What research methodologies do we need to develop now to enable scientists to ask the right questions in the future?

Throughout this review, we have highlighted methodological limitations that restrict research and the questions that scientists can address. For example, we need a smarter way of estimating B. tabaci adult numbers in fields with high abundances. In cases where nymphal or egg data may provide a more informative picture of a certain ecological process, counting adults could be avoided. We can develop new and fast approaches to count, collect, record and identify nymphs if that is what is needed to address a research question. A field-based method that allows us to separate virus infection borne by B. tabaci, from that borne by cuttings (or a combination of both agents) would greatly aid in our understanding of B. tabaci as a vector (see an example in Tajebe et al., 2015). A rapid diagnostic test for virus infection at the cutting stage would enable researchers to decide which factors they wanted to examine in their study, and be confident of their results. In addition, the advent of an infield diagnostic strip would allow scientists to detect virus at a given period and easily map patterns of disease spread. In another example, the recent development of a transcriptome technique that can provide data from one B. tabaci individual by Sseruwagi et al. (2017 submitted) will reduce reliance on the use of isolines for transcriptomics studies, and could therefore help to resolve some of the urgent questions about the biological differences between B. tabaci species.

What are the economic trade-offs associated with different management options for smallholder farmers, and what networks need to be available to support adoption?
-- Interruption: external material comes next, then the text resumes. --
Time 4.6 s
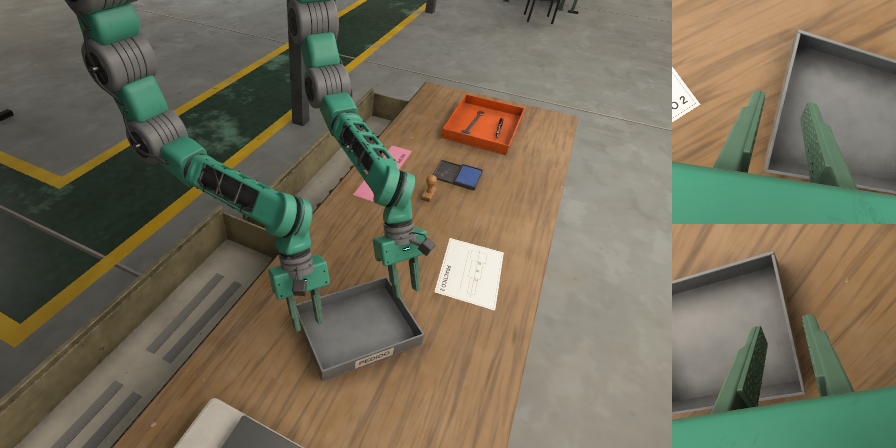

Fundamental to the deployment of new management interventions, and adoption by farmers, is strong extension networks with smallholder farmers and the wider cassava value-chain actors. Without this network, the adoption of durable solutions to B. tabaci control will be slow or unlikely to occur. Furthermore, a complete economic assessment of the trade-offs for smallholder farmers associated with adopting different practices is needed to ensure that management options are set in the current-day economic realities of these farmers. Often, researchers spend a lot of time understanding the biophysical constraints on a system but neglect the linked socio-economic system in which farmers operate. To bring about change in how this pest is managed in the future, we need to assess both systems at the same time.

Conclusions

Given the right combination of environmental factors, many species of B. tabaci within the complex have the potential to become a pest at any one point in time and exhibit outbreaks in certain locations. Furthermore, these critical factors may vary from country to country and even region to region across East Africa. Our challenge is greater than just identifying factors; we must go one step further and identify which factors are the most important for smallholder farmers to manage to minimize the risk of outbreaks. This review represents a comprehensive summary of the knowledge to date, and should be used to guide future research questions by scientists all over the world addressing this challenge.